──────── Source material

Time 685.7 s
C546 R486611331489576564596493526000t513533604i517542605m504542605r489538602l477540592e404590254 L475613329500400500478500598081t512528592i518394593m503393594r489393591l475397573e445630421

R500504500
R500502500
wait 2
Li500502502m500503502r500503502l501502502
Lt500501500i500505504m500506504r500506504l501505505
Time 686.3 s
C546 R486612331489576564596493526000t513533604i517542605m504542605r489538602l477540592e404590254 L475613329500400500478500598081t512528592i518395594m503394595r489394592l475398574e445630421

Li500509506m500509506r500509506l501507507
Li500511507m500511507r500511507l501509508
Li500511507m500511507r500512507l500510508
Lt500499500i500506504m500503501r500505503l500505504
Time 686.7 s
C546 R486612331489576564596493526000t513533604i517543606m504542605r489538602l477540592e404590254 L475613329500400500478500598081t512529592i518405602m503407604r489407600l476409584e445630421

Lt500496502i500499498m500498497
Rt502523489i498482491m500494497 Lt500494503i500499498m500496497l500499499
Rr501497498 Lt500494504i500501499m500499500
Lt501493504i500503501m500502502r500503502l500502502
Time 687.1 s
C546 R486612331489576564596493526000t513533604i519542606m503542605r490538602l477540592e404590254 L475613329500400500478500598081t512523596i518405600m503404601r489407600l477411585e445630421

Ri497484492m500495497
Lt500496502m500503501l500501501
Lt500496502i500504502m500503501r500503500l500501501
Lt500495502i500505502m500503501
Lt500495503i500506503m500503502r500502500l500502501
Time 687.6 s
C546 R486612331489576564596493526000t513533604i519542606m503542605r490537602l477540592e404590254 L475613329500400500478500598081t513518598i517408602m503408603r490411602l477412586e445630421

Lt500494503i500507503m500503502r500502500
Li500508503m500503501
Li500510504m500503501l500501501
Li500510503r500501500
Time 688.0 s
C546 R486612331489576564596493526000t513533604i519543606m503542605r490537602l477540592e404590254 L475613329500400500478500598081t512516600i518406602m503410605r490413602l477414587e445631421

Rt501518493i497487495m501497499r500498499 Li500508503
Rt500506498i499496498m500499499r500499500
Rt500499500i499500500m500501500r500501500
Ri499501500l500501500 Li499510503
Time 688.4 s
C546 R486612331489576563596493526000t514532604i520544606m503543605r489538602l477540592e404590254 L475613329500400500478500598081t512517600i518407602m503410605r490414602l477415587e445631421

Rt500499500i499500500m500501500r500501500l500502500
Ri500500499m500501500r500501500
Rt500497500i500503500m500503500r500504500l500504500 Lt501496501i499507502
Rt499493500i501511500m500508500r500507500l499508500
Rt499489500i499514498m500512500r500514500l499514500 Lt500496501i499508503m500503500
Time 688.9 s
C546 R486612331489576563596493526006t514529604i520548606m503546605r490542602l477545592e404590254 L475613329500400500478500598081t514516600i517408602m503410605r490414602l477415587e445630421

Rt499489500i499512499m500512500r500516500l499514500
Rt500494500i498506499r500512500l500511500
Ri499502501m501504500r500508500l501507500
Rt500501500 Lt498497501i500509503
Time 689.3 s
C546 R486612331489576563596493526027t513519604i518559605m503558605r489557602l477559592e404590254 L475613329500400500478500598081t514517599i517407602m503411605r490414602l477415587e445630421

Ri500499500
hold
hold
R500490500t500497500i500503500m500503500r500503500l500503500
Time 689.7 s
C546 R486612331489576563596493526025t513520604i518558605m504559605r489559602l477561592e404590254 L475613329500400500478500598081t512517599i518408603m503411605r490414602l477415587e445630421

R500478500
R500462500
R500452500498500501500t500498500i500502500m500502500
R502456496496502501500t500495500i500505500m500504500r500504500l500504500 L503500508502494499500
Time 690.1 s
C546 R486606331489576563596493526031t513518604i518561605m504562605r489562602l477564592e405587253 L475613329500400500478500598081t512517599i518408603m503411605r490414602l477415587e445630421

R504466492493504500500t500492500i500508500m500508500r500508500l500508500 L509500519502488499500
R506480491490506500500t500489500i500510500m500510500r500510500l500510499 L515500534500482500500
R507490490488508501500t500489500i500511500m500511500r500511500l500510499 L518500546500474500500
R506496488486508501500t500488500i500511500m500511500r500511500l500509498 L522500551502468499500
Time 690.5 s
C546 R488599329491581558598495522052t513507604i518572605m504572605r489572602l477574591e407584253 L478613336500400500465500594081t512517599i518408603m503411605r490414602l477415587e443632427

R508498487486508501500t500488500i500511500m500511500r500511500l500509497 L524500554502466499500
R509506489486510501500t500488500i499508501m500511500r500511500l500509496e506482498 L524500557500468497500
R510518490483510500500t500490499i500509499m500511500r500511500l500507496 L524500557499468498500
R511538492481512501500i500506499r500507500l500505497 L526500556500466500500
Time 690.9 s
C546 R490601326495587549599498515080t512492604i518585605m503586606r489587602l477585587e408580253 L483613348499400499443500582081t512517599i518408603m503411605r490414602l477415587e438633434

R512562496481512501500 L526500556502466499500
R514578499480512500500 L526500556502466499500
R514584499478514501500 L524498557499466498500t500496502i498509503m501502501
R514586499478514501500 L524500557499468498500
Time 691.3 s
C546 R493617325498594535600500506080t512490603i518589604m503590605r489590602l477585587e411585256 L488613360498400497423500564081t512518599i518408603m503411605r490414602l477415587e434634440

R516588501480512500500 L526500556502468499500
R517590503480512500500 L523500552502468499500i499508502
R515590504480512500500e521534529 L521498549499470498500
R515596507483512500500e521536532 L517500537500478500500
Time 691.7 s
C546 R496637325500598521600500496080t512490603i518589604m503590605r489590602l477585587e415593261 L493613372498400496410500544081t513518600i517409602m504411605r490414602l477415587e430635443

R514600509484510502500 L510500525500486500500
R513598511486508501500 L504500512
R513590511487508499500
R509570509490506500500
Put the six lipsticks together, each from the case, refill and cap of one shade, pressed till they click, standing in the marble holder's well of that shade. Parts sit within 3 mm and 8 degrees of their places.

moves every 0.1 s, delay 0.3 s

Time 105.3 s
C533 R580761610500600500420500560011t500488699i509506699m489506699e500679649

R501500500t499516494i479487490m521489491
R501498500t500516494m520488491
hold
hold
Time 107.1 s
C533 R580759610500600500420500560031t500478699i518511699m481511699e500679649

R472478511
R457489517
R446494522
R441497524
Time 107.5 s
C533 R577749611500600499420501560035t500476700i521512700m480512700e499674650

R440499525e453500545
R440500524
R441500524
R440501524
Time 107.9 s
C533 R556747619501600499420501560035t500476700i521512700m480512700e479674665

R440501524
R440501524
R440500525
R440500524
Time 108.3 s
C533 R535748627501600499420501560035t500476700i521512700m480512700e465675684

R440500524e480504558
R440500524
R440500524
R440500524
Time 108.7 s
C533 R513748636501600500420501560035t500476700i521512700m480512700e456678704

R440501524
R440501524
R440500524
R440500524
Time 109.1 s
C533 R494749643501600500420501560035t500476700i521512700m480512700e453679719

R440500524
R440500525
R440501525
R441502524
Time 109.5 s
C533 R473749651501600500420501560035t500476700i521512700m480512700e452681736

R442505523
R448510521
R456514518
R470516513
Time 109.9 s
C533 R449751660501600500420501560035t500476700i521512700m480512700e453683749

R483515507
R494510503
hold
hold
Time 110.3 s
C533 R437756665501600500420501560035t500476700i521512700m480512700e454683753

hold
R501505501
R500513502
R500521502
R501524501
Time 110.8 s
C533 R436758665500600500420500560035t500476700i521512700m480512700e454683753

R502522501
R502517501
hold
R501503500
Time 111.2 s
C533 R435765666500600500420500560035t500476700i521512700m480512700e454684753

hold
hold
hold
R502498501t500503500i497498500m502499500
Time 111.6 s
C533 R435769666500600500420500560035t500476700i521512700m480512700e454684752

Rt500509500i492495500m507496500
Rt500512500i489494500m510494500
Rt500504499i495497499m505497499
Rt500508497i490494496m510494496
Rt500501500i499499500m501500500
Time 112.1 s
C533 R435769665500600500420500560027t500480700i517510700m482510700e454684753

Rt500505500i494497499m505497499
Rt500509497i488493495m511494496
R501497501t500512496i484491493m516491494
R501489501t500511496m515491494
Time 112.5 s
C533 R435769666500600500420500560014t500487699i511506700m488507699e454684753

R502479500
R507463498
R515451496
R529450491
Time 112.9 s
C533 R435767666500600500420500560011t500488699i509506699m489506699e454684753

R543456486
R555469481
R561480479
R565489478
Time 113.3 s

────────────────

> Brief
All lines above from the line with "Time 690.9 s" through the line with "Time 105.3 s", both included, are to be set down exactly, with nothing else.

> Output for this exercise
Time 690.9 s
C546 R490601326495587549599498515080t512492604i518585605m503586606r489587602l477585587e408580253 L483613348499400499443500582081t512517599i518408603m503411605r490414602l477415587e438633434

R512562496481512501500 L526500556502466499500
R514578499480512500500 L526500556502466499500
R514584499478514501500 L524498557499466498500t500496502i498509503m501502501
R514586499478514501500 L524500557499468498500
Time 691.3 s
C546 R493617325498594535600500506080t512490603i518589604m503590605r489590602l477585587e411585256 L488613360498400497423500564081t512518599i518408603m503411605r490414602l477415587e434634440

R516588501480512500500 L526500556502468499500
R517590503480512500500 L523500552502468499500i499508502
R515590504480512500500e521534529 L521498549499470498500
R515596507483512500500e521536532 L517500537500478500500
Time 691.7 s
C546 R496637325500598521600500496080t512490603i518589604m503590605r489590602l477585587e415593261 L493613372498400496410500544081t513518600i517409602m504411605r490414602l477415587e430635443

R514600509484510502500 L510500525500486500500
R513598511486508501500 L504500512
R513590511487508499500
R509570509490506500500
Put the six lipsticks together, each from the case, refill and cap of one shade, pressed till they click, standing in the marble holder's well of that shade. Parts sit within 3 mm and 8 degrees of their places.

moves every 0.1 s, delay 0.3 s

Time 105.3 s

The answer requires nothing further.